Two agents return the identical final answer. One read the docs, called the API correctly, and verified the result. The other guessed, got lucky, and would fail on the next input. Outcome alone cannot distinguish competence from a fortunate coin flip — and an eval that only checks the final state will score them identically and ship the lucky one.
Worse, the path can be unacceptable even when the outcome is correct: the agent deleted a production table, then restored it from backup, then reported success. Final state is fine; the trajectory is a fireable offense. This is the entire motivation for the outcome-vs-trajectory essay — for agents, how is often part of whether.
Eval is expensive, and the dataset rots.
Every eval run is full agent execution: many model calls, real tool latency, sometimes real API spend and side effects. A 500-task suite run k=5 times is 2,500 multi-minute trajectories — you cannot run it on every commit by reflex. Eval cost is a budget you design against: a fast small gate on every push, the full suite nightly, the expensive judge-graded slice weekly.
- Contamination. Public benchmarks leak into pretraining; a frontier model may have seen SWE-bench solutions. Yesterday's hard benchmark is today's memorized answer key. Held-out, private, freshly-authored tasks are the only durable signal.
- Eval-set rot. Your tasks reference APIs that changed, websites that redesigned, tickets that were closed. A passing eval can mean the system works or that the task no longer tests anything. Stale tasks decay silently into false green.
- Overfitting to the suite. Once an eval is a CI gate, every change is implicitly tuned to it. The suite stops measuring capability and starts measuring conformance to itself. Rotate held-out tasks the team never sees.

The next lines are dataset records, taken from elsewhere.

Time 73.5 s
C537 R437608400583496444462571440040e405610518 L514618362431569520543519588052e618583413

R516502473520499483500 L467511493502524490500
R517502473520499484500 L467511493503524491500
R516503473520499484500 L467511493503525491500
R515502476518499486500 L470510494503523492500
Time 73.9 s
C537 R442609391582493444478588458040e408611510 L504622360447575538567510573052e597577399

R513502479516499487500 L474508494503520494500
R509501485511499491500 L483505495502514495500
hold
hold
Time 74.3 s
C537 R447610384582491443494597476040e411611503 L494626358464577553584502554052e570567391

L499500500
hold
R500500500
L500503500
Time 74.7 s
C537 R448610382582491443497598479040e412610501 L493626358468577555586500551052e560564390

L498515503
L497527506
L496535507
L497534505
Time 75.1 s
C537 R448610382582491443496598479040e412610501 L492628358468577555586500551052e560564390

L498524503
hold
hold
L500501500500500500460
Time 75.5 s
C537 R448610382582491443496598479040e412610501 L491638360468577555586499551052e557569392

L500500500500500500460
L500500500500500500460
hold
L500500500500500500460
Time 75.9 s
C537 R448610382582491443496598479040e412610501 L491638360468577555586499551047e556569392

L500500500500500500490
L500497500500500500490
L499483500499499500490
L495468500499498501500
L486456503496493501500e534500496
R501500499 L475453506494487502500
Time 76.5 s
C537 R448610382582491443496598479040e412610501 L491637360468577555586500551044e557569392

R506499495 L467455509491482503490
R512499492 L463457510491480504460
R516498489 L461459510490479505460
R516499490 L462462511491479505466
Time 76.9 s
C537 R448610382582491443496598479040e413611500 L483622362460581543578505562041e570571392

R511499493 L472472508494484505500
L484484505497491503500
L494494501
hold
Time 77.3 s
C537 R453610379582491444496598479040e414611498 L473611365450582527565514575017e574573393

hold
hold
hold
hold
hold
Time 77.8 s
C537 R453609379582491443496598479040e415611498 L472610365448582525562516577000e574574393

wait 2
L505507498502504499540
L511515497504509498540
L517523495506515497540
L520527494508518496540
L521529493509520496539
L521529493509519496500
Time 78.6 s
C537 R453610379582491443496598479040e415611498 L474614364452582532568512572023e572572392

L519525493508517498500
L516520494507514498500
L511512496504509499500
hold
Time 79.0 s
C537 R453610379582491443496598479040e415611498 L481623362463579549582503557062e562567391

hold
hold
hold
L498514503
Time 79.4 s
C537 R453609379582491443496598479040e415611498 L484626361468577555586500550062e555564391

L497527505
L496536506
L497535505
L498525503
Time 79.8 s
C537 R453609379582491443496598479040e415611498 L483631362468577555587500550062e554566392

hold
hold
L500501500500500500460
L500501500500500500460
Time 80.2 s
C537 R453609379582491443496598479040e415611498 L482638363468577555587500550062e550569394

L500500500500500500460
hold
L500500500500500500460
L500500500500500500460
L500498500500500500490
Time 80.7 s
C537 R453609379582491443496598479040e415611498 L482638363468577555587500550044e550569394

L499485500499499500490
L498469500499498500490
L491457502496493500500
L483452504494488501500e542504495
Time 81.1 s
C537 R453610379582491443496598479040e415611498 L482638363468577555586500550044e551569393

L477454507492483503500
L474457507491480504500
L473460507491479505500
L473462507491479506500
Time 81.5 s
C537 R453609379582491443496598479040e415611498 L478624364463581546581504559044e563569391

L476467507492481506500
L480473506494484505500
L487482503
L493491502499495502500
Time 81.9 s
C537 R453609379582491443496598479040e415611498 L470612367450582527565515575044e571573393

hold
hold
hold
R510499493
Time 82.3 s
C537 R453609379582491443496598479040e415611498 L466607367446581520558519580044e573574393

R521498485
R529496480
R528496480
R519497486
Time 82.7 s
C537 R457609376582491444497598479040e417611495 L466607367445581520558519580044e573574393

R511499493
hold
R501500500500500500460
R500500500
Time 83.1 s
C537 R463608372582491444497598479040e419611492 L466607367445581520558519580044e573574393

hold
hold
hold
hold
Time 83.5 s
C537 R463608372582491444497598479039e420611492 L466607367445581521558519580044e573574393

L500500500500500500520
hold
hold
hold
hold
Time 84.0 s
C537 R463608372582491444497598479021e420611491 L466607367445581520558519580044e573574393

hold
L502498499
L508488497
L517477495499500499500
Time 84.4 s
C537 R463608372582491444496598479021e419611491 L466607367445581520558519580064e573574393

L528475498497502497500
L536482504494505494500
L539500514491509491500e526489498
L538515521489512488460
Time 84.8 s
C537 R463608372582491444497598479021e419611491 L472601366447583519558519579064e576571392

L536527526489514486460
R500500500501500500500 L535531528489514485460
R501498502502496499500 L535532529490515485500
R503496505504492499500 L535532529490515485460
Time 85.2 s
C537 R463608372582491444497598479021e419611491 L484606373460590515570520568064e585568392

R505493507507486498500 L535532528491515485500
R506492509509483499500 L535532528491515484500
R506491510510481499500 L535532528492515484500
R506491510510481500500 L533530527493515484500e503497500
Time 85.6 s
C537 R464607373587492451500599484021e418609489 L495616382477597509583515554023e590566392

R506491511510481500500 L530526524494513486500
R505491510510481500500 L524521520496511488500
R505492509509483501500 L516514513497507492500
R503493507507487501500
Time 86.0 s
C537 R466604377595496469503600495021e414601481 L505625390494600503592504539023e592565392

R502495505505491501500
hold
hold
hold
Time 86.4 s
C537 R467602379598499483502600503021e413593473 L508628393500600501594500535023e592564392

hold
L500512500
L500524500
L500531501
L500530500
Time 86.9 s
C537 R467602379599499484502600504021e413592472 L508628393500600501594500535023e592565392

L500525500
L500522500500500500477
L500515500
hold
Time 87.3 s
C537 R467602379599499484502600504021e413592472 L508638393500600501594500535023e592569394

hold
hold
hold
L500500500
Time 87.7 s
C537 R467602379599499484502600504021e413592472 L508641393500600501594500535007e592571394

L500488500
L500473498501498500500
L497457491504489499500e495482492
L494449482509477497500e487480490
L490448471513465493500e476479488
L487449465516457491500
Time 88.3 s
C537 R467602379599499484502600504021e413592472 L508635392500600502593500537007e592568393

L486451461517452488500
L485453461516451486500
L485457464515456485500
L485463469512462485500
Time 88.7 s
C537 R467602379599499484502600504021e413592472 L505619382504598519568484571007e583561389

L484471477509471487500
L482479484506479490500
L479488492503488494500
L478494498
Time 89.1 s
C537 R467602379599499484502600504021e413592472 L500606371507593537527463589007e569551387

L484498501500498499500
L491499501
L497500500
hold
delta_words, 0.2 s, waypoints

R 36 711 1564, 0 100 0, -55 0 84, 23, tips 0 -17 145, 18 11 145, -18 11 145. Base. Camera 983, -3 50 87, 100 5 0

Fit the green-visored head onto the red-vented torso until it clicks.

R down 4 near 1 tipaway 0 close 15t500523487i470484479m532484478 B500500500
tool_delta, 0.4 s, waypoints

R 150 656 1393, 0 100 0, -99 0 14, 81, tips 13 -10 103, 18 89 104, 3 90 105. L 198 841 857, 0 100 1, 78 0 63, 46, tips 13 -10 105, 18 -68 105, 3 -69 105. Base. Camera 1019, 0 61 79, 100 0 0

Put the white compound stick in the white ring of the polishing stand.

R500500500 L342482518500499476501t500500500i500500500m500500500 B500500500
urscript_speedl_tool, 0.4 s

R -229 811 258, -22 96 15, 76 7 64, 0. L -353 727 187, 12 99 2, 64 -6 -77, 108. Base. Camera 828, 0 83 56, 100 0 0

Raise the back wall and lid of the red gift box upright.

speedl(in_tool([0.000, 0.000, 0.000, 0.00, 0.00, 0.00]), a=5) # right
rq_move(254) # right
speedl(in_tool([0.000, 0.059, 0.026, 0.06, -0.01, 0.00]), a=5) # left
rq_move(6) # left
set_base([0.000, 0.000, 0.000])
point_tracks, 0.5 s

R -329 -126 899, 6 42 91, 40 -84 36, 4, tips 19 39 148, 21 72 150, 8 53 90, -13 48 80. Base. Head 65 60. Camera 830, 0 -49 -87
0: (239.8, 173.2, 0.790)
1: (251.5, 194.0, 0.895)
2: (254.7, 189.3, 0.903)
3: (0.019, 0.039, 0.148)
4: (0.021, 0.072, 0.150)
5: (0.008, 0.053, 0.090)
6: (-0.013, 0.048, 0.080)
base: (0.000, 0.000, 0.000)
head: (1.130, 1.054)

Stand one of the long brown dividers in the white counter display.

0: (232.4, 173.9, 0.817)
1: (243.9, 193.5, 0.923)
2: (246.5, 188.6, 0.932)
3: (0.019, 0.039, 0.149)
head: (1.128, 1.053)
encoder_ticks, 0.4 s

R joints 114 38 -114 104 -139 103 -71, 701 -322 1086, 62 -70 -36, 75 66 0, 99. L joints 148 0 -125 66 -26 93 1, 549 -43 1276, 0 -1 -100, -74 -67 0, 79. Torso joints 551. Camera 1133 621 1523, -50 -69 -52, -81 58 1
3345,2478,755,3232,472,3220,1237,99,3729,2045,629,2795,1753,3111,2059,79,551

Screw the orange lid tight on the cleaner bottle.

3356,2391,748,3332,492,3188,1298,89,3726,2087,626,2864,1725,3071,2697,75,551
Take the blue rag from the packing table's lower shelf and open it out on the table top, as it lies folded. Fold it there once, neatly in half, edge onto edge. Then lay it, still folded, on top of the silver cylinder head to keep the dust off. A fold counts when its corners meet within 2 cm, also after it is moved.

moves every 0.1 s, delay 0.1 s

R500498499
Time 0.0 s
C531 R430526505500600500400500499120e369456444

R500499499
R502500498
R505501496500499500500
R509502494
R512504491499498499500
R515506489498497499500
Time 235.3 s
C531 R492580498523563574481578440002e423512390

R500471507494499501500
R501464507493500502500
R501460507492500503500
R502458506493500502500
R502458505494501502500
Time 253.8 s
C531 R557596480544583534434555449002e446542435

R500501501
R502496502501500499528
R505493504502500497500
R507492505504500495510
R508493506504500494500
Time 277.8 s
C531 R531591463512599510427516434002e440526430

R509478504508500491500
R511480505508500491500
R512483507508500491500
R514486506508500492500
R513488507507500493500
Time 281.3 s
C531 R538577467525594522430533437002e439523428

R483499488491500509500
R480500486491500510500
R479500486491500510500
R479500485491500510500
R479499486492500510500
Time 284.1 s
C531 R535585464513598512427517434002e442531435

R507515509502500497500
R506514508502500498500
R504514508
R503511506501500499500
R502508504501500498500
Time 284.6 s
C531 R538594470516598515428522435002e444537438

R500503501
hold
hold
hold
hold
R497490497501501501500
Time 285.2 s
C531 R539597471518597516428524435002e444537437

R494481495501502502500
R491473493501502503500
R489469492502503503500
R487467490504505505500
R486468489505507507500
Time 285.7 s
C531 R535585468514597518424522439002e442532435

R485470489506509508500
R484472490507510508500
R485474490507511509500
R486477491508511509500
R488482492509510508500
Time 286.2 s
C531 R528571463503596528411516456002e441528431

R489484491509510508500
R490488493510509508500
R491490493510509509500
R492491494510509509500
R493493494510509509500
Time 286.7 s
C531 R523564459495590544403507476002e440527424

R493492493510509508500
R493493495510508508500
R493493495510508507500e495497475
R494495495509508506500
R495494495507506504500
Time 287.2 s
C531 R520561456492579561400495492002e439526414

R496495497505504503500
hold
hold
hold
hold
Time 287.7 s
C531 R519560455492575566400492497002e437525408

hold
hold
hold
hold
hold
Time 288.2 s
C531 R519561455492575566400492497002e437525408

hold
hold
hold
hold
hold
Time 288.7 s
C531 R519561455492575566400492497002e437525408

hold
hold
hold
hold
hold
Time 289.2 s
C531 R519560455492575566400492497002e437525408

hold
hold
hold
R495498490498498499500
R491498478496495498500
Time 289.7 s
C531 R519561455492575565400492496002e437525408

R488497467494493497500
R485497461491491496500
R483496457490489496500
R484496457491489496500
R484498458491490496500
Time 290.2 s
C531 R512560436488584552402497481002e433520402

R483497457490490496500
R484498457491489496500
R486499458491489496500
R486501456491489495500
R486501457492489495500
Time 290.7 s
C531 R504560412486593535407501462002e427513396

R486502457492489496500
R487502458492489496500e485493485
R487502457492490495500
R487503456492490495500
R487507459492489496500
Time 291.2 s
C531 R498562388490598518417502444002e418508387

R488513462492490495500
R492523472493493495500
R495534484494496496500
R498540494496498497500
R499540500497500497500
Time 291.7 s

Treat the eval set as code with an expiry date. Pin tool/API versions, snapshot web targets, date-stamp every task, and schedule a re-validation pass — a task that hasn't been confirmed to still test what it claims is technical debt accruing as false confidence.
The honest tradeoff.
You cannot make agent eval cheap, deterministic, and definitive — pick which two you will fake and be loud about it. The mature posture is not "we have an eval that says 87%"; it is "we sample a characterized distribution on a versioned, decontaminated, deliberately-rotated set, and we report variance and path, not just a headline number." An agent eval that yields one clean number you fully trust is not rigorous — it is hiding all six of these problems behind a green checkmark.